A exposição se desdobra em coleções de fotografias emolduradas, nas quais os retratados dialogam sobre forma ou conteúdo, no que poderíamos chamar de "rimas visuais". Mas o que chama a atenção na exposição de Gênova é o espaço ocupado pela pintura, tema ao qual Benassi retornou. "Comecei a pintar como fotojornalista, de forma rápida e imperfeita, porque me falta paciência para estudos aprofundados. É um ato que me permitiu romper com a fotografia tradicional. Pinto por prazer profundo, criando obras sobre a minha cidade, onde a figura humana não existe mais, para dar à humanidade outra chance, permitindo que a natureza recupere os espaços." A maioria das obras está exposta no chão, como se o visitante estivesse chegando na véspera da abertura. Quase um convite a participar da condição de provisoriedade que permeia toda a obra de Benassi.

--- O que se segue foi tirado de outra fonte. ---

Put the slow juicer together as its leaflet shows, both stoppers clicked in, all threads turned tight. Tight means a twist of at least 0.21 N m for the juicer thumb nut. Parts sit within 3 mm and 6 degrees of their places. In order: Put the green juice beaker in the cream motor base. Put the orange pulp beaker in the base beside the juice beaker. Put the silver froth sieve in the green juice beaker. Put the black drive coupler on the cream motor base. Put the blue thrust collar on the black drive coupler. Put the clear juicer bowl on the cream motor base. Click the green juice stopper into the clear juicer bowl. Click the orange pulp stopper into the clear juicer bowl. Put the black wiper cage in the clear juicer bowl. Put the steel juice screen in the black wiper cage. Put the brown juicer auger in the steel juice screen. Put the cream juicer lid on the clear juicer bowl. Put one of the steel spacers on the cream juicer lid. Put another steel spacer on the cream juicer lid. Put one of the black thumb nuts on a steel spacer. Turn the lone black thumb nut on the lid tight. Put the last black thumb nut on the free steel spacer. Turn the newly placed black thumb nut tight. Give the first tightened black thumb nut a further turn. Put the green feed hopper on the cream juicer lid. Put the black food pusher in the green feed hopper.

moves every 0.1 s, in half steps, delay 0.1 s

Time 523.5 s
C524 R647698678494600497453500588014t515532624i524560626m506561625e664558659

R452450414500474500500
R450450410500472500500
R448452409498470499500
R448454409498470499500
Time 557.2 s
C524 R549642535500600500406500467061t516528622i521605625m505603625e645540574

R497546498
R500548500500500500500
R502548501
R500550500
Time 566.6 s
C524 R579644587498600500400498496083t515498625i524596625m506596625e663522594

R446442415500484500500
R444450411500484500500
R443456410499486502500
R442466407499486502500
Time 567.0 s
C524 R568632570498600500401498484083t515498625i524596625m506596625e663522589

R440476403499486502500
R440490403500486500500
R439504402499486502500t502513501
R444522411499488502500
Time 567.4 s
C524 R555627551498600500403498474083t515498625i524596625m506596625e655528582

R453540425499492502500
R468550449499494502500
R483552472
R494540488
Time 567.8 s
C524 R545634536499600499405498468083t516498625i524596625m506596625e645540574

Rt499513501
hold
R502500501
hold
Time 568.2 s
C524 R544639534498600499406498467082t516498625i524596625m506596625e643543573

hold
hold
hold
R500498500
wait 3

Outro tema recorrente é o dos espinhos de rosas . Nós os vemos fotografados, mas também na forma de esculturas que coexistem com as imagens. Benassi explica: “Hoje, os espinhos são minha defesa, um muro que ergo, uma verdadeira barricada política que me protege, ao mesmo tempo em que me obriga a ter cuidado para não me machucar. Em meu trabalho, eles simbolizam as rosas que não se manifestam, as flores que fazem greve pelos pacifistas e contra a guerra, um reflexo do mundo que está em chamas. Eles são um retrato profundo de quem eu sou hoje, uma mistura de resistência e alegria.”
“Hoje, os espinhos são a minha defesa, um muro que ergo, uma verdadeira barricada política que me protege, ao mesmo tempo que me obriga a ter cuidado para não me magoar.”
E talvez esta seja a chave para compreender toda a obra de Benassi: a justaposição de opostos. Onde severidade/humor é apenas uma declinação dessa ambivalência. Olhando mais de perto, por trás do ruído visual dodecafônico (as molduras malfeitas, a fita adesiva, as pinceladas aleatórias, as pilhas de argila) esconde-se um gosto clássico forte e rigoroso. Uma abordagem punk típica: na Inglaterra do final dos anos 1970, os Sex Pistols eram apenas o outro lado da moeda da Rainha Elizabeth II. Esteticamente, Sid Vicious e seus amigos não teriam existido sem a impecabilidade da casa real . E, sem dúvida, o oposto também era verdadeiro.
A exposição de Benassi termina com um corredor labiríntico mobiliado com esculturas, às vezes obscenamente autodepreciativas, e objetos e escritos que refletem o trabalho aleatório e caótico da residência genovesa. Após emergir do túnel, nos encontramos nos banheiros do museu, onde Benassi expõe obras criadas para a Villa Croce, o malfadado museu de arte contemporânea da cidade. São fotografias das pinturas do artista, retratando flores cortadas, folhas desgrenhadas e céus vistos no jardim da villa. "Acho irônico e libertador pintar céus e depois fotografá-los com flash, provocando a reflexão sobre o que está por trás de uma imagem. Hoje me sinto livre de qualquer estrutura imposta pela fotografia, e esta pintura é uma evolução contínua da minha linguagem." Benassi é o caso clássico que enlouquece os puristas da fotografia. É o eterno derby que se trava desde o início do século XX, entre pictorialistas e modernistas, em que os primeiros fazem vista grossa às artes figurativas, como se a fotografia não fosse arte suficiente por si só, e os segundos afirmam a capacidade do meio de ser arte dentro de sua própria especificidade, condenando-se, no entanto, ao isolamento e à marginalização. Benassi optou por ficar do lado do primeiro. Mas, como toda pessoa sensata, sabe que esquemas matam a inteligência. E do lado de fora do Palazzo Ducale, escreveu, com tinta spray vermelha, uma frase deliciosamente ambígua: "Benassi contra a condenação da fotografia".